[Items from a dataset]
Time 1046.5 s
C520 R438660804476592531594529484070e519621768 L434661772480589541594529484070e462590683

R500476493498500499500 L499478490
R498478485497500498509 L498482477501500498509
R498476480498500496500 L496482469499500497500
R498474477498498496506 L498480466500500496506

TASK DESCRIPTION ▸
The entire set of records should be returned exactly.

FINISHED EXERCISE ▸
Time 1046.5 s
C520 R438660804476592531594529484070e519621768 L434661772480589541594529484070e462590683

R500476493498500499500 L499478490
R498478485497500498509 L498482477501500498509
R498476480498500496500 L496482469499500497500
R498474477498498496506 L498480466500500496506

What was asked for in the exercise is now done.